My children and grandchildren grow tired of me complaining about all the newfangled doodads and whatsits they keep showing off to their grandmother. I try to tell them about the old tube and the newer transistor radios, the development of stereo, and long play records. “What’s a record?” They’ll say. Well, who can blame them? The march of technology as some commentators love to term progress. Pardon me for living but I can still remember when a washing machine was an enameled barrel with a lid and a wringer. My mother hung the wash out on a clothes line in the back yard. And if it rained, she hung them in the house. Fall was canning season, time to break out the cases of mason jars and the big pots. Every fall she and her sister would cook up the various vegetables and put away a couple of cases for use during the winter when fresh vegetables were expensive and scarce.
Of course my father love to tell me and my brother all about the old days. How he and his older brother would rebuild Model Ts and had to mow the lawn with the old push reel mowers. He said we were lucky to have a gasoline push mower, how much easier it was. Kids! Don’t know anything these days! Actually we did but much of that didn’t count. My older brother was one of those ham operators, had a license and receiver transmitter set up he build from a Heathkit kit. I was constantly tinkering with bicycles and other such things but mostly I read a lot. Like most of our crowd, I build models, most anything really. I had a collection of military models, ship models, and airplane models. Then I took a shine to flying model aircraft that used the control wires. I never could get the hang of that, called for better small muscle control than I had. But I liked to build them. I guess that satisfied dad since he was an aircraft engineer.

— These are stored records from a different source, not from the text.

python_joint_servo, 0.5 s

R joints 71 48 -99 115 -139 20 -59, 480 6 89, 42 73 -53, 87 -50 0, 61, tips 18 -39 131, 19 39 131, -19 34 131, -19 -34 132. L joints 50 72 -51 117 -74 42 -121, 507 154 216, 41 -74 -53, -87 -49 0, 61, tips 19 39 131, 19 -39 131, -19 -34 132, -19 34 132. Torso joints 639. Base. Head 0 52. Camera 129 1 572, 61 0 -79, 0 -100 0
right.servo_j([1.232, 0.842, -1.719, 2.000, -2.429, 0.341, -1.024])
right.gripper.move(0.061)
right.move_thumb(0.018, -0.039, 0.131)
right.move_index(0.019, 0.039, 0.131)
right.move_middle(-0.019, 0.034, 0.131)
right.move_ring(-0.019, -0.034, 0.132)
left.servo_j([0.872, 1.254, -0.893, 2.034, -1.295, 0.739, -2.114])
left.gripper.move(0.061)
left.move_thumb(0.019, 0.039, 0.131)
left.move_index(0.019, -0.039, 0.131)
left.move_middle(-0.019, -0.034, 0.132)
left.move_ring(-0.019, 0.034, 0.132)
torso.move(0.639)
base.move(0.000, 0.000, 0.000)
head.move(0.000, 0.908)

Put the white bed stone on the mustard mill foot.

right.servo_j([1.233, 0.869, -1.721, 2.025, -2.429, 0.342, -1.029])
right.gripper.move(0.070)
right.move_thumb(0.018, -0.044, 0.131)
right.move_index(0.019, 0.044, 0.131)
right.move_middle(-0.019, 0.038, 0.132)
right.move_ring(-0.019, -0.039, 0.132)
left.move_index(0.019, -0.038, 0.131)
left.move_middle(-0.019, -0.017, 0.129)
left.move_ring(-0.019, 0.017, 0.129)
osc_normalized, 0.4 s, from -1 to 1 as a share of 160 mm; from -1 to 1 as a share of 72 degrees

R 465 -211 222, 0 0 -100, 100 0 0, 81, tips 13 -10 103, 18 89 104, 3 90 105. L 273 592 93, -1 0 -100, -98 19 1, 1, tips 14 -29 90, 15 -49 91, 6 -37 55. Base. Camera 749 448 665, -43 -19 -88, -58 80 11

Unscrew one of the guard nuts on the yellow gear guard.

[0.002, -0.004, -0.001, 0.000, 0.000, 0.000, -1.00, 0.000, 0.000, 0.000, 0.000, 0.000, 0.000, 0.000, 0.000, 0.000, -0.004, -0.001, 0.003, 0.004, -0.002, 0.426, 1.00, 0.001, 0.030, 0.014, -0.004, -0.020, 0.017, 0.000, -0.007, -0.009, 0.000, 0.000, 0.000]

Then there was the time he was talking to Pop, his father, about the new 53 Chevy he had purchased. He was going on how the transmission was automatic, didn’t have to shift it. “You can leave a hand free for other things while you drove.” His brother had bought a 51 Studebaker Starlight, the one with the wrap around rear window and was so stylish. “Robert spent all that money on show, still has a three speed on the column. He’ll have to change the clutch in twenty thousand miles or so.” On and on dad went. He had a radio in the car with push button selection and twin spotlights on the front doors with hand controls to aim the lights. Finally Pop had about enough.
“You children think your new toys are so great, don’t you. Well, let me tell you. Back in my day when I was courting your mother all we had was a horse and buggy. Now I had that horse trained, not perfectly, mind you, but he was trained. Me and your mother would go out spooning while the horse would walk about the dirt lanes and roads. Now that’s convenience! Of course I had to watch the horse and keep an eye out where he was headed. One night he pulled up to the house of the girl I had been sparking. But I managed to get him turned around and headed down the road before your mother could suspect what had happened.”
Yeah, all us old folk have stories to tell. How many times did I have to listed to my grandmother tell us the story of moving from Virginia to Missouri by way of covered wagon. How she had to dip her brains into the molasses barrel when the level got too low to stick her arm in it. “I had to walk beside the wagon the entire way there. You children have it easy, you should be out playing and going on long walks.” Actually, we wanted to watch cartoons and her soaps were on at the time. Lord, that woman could sit and tat like nobody’s business while watching her soaps. Of course she had a different side we never saw and didn’t learn about until later.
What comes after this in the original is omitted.